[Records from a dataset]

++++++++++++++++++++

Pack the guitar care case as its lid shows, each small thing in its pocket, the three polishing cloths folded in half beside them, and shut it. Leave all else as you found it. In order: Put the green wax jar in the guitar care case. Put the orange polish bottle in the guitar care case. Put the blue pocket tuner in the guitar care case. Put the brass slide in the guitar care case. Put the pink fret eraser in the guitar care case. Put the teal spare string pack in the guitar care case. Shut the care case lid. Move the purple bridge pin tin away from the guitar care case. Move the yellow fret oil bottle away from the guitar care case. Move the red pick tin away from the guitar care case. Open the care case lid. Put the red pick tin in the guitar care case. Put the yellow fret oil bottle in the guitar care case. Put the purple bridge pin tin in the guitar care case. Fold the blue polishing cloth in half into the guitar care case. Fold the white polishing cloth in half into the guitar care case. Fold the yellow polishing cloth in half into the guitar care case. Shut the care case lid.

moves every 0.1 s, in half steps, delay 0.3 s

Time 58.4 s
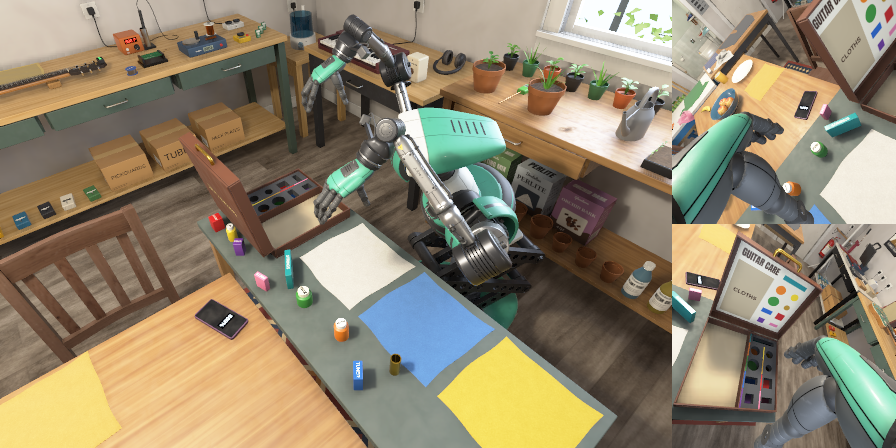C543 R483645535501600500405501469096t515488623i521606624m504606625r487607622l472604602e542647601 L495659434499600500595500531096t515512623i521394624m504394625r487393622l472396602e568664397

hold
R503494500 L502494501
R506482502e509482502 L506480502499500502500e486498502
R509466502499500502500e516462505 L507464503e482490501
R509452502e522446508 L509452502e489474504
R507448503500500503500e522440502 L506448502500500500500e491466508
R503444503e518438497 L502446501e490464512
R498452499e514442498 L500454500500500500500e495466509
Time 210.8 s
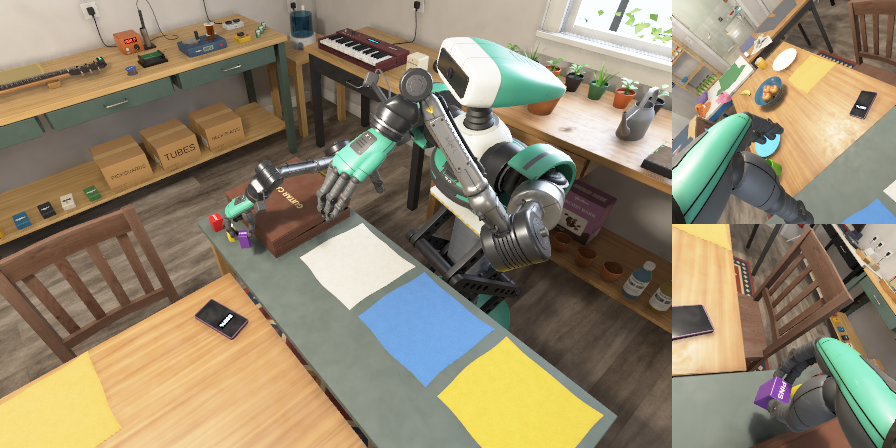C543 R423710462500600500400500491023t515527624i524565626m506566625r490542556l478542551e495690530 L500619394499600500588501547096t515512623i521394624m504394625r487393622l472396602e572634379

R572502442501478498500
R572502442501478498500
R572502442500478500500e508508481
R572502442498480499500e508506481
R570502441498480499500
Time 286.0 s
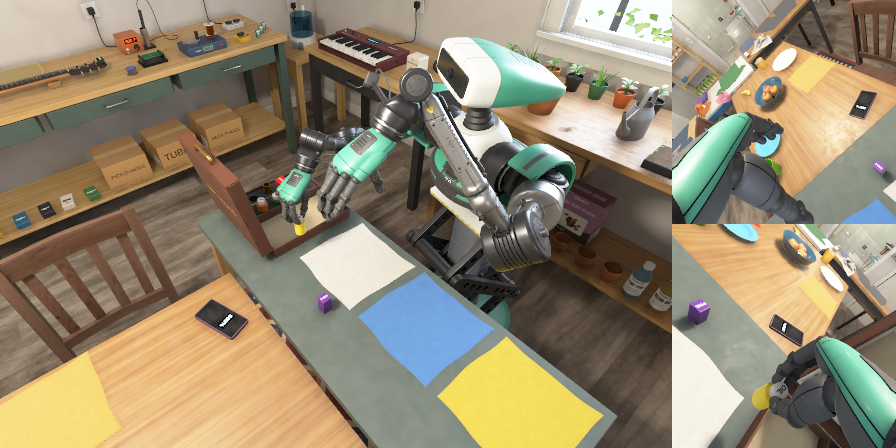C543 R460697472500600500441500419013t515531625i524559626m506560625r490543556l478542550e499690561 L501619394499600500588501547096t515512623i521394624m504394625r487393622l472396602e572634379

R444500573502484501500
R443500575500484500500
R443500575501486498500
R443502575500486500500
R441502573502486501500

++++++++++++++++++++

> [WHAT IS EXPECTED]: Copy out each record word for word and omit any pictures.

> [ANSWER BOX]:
Pack the guitar care case as its lid shows, each small thing in its pocket, the three polishing cloths folded in half beside them, and shut it. Leave all else as you found it. In order: Put the green wax jar in the guitar care case. Put the orange polish bottle in the guitar care case. Put the blue pocket tuner in the guitar care case. Put the brass slide in the guitar care case. Put the pink fret eraser in the guitar care case. Put the teal spare string pack in the guitar care case. Shut the care case lid. Move the purple bridge pin tin away from the guitar care case. Move the yellow fret oil bottle away from the guitar care case. Move the red pick tin away from the guitar care case. Open the care case lid. Put the red pick tin in the guitar care case. Put the yellow fret oil bottle in the guitar care case. Put the purple bridge pin tin in the guitar care case. Fold the blue polishing cloth in half into the guitar care case. Fold the white polishing cloth in half into the guitar care case. Fold the yellow polishing cloth in half into the guitar care case. Shut the care case lid.

moves every 0.1 s, in half steps, delay 0.3 s

Time 58.4 s
C543 R483645535501600500405501469096t515488623i521606624m504606625r487607622l472604602e542647601 L495659434499600500595500531096t515512623i521394624m504394625r487393622l472396602e568664397

hold
R503494500 L502494501
R506482502e509482502 L506480502499500502500e486498502
R509466502499500502500e516462505 L507464503e482490501
R509452502e522446508 L509452502e489474504
R507448503500500503500e522440502 L506448502500500500500e491466508
R503444503e518438497 L502446501e490464512
R498452499e514442498 L500454500500500500500e495466509
Time 210.8 s
C543 R423710462500600500400500491023t515527624i524565626m506566625r490542556l478542551e495690530 L500619394499600500588501547096t515512623i521394624m504394625r487393622l472396602e572634379

R572502442501478498500
R572502442501478498500
R572502442500478500500e508508481
R572502442498480499500e508506481
R570502441498480499500
Time 286.0 s
C543 R460697472500600500441500419013t515531625i524559626m506560625r490543556l478542550e499690561 L501619394499600500588501547096t515512623i521394624m504394625r487393622l472396602e572634379

R444500573502484501500
R443500575500484500500
R443500575501486498500
R443502575500486500500
R441502573502486501500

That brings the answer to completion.